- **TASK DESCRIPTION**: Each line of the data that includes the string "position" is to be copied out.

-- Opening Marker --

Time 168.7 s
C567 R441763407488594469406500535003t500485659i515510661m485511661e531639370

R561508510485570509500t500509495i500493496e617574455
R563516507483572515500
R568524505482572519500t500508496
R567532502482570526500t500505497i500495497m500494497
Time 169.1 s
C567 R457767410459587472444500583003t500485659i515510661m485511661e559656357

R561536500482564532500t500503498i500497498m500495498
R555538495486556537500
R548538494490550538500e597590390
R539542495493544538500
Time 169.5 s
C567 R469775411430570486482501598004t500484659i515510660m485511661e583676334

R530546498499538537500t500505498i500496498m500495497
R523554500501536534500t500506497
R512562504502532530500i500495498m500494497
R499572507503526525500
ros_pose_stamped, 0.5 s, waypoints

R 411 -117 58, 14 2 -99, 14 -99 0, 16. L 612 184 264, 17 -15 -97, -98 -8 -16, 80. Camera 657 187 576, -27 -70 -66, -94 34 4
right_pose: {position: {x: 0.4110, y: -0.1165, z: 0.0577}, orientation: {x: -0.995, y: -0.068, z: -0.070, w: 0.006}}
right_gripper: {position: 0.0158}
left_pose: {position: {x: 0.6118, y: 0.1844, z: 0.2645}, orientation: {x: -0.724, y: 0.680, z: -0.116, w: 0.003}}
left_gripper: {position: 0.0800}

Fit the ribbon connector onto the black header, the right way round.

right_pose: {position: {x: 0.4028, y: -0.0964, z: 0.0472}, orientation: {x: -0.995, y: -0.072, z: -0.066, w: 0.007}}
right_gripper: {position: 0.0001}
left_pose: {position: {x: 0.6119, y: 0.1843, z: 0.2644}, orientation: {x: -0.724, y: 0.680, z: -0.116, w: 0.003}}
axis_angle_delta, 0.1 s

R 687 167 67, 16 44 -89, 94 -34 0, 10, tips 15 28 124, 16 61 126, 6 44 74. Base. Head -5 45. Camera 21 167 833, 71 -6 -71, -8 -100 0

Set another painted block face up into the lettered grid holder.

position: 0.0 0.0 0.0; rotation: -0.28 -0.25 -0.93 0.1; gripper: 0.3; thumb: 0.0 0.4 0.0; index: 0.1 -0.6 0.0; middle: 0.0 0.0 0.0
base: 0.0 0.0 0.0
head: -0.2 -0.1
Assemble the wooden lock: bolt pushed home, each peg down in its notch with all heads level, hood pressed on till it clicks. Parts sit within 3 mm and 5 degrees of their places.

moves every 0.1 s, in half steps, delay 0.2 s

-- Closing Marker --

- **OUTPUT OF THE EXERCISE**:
right_pose: {position: {x: 0.4110, y: -0.1165, z: 0.0577}, orientation: {x: -0.995, y: -0.068, z: -0.070, w: 0.006}}
right_gripper: {position: 0.0158}
left_pose: {position: {x: 0.6118, y: 0.1844, z: 0.2645}, orientation: {x: -0.724, y: 0.680, z: -0.116, w: 0.003}}
left_gripper: {position: 0.0800}
right_pose: {position: {x: 0.4028, y: -0.0964, z: 0.0472}, orientation: {x: -0.995, y: -0.072, z: -0.066, w: 0.007}}
right_gripper: {position: 0.0001}
left_pose: {position: {x: 0.6119, y: 0.1843, z: 0.2644}, orientation: {x: -0.724, y: 0.680, z: -0.116, w: 0.003}}
position: 0.0 0.0 0.0; rotation: -0.28 -0.25 -0.93 0.1; gripper: 0.3; thumb: 0.0 0.4 0.0; index: 0.1 -0.6 0.0; middle: 0.0 0.0 0.0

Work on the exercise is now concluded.